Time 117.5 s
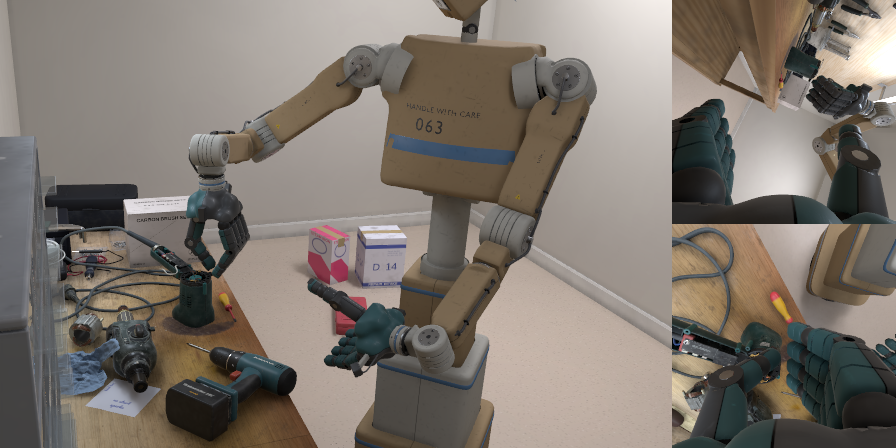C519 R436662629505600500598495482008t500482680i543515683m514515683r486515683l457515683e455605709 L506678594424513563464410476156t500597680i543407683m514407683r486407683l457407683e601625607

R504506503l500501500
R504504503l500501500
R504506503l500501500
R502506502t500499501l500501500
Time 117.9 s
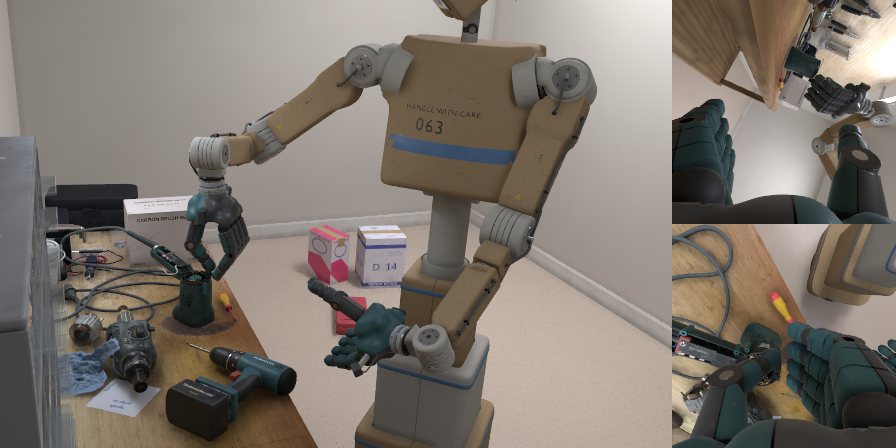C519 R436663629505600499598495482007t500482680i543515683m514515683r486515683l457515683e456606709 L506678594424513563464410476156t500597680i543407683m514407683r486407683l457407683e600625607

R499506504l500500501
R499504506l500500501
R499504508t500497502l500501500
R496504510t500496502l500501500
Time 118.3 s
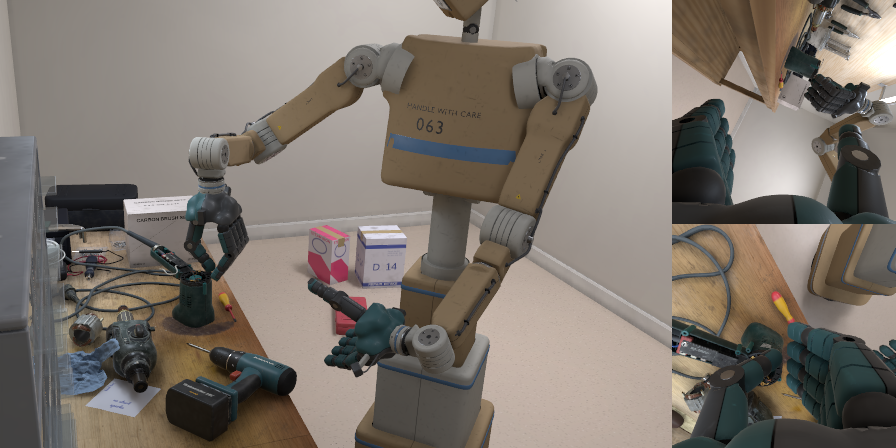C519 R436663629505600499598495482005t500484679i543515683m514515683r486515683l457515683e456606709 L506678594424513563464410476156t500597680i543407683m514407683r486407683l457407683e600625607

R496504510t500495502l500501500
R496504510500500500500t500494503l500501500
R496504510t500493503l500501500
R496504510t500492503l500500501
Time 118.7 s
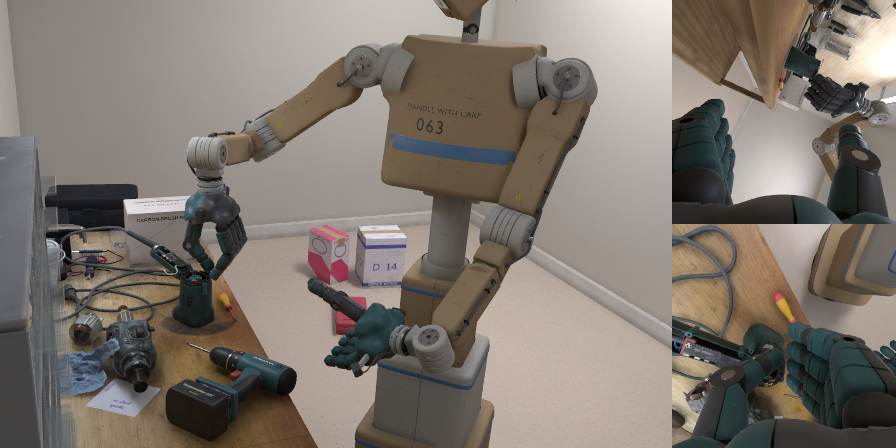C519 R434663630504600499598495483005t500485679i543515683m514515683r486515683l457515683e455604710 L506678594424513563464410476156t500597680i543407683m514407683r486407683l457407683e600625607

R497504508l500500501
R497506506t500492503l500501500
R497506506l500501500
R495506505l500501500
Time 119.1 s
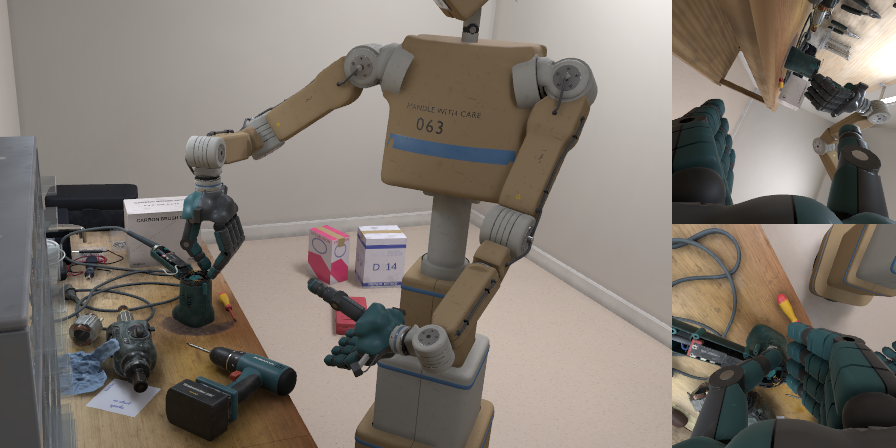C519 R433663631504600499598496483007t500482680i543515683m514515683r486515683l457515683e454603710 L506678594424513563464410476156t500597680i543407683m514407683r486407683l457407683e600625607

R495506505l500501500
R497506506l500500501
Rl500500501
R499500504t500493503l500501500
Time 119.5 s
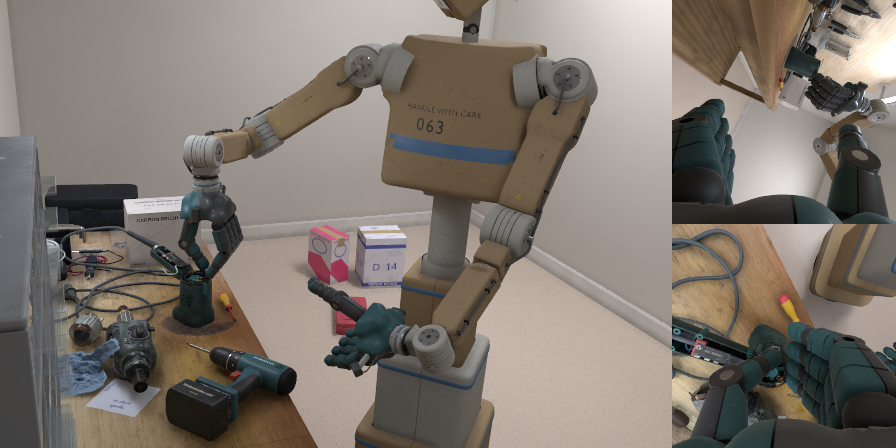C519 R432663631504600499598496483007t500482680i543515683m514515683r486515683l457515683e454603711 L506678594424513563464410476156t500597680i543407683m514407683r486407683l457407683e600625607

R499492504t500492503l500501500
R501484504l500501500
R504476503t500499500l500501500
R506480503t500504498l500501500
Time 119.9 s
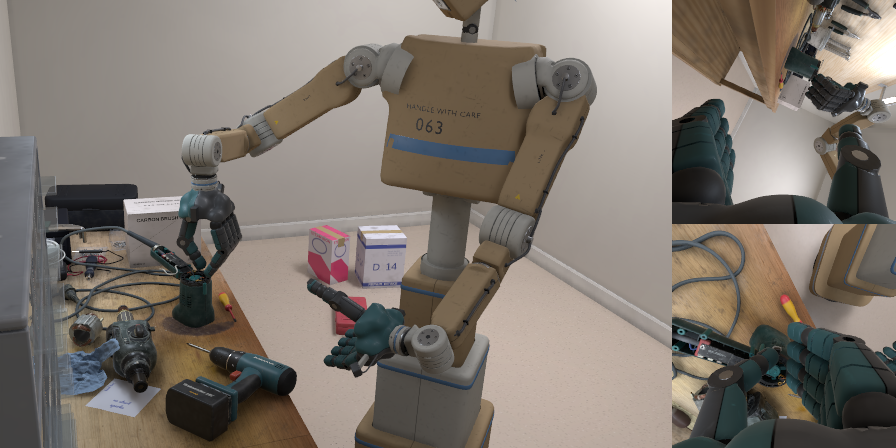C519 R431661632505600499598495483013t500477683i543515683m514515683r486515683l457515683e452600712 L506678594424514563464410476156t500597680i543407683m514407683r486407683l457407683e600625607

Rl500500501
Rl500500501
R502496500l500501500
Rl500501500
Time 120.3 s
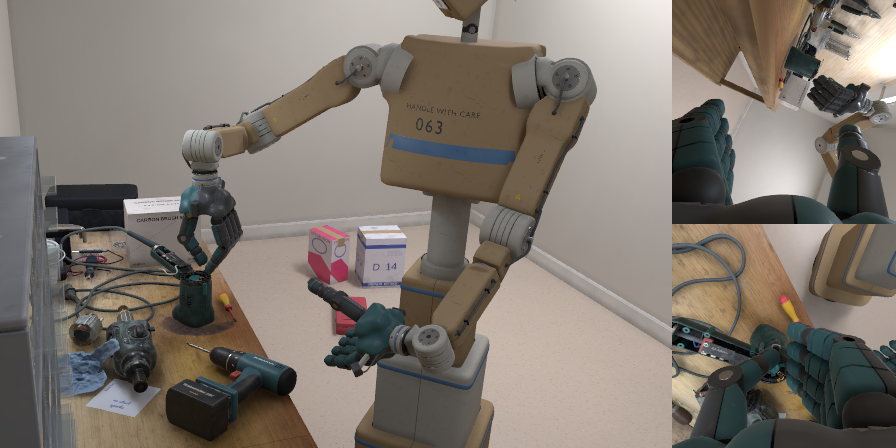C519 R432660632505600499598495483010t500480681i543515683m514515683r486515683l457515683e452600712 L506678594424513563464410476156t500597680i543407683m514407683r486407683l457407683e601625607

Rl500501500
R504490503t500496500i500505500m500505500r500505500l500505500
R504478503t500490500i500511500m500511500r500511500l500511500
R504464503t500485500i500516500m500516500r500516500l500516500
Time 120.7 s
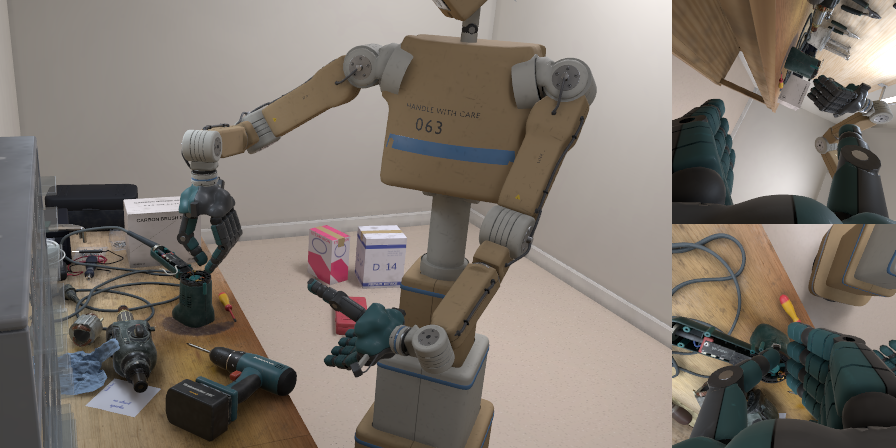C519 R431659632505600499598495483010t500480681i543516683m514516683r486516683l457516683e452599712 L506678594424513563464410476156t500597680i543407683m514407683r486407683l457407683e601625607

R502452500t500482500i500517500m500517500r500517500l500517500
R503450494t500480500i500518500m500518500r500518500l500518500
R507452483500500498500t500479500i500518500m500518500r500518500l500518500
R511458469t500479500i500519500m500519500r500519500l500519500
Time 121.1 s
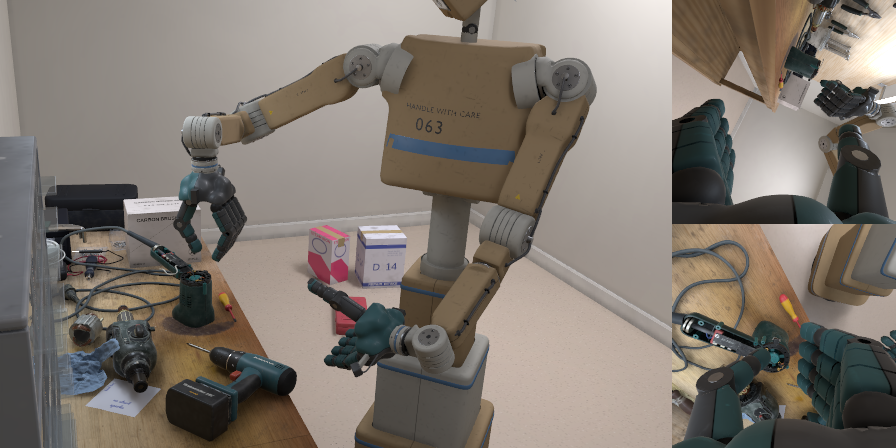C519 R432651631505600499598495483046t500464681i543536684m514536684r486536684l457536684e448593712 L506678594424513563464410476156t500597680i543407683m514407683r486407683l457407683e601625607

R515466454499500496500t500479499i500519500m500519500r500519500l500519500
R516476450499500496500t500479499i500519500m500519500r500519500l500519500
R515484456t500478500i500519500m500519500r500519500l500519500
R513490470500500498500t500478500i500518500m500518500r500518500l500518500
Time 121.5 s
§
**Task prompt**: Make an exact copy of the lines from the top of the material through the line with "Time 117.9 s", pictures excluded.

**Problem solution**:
Time 117.5 s
C519 R436662629505600500598495482008t500482680i543515683m514515683r486515683l457515683e455605709 L506678594424513563464410476156t500597680i543407683m514407683r486407683l457407683e601625607

R504506503l500501500
R504504503l500501500
R504506503l500501500
R502506502t500499501l500501500
Time 117.9 s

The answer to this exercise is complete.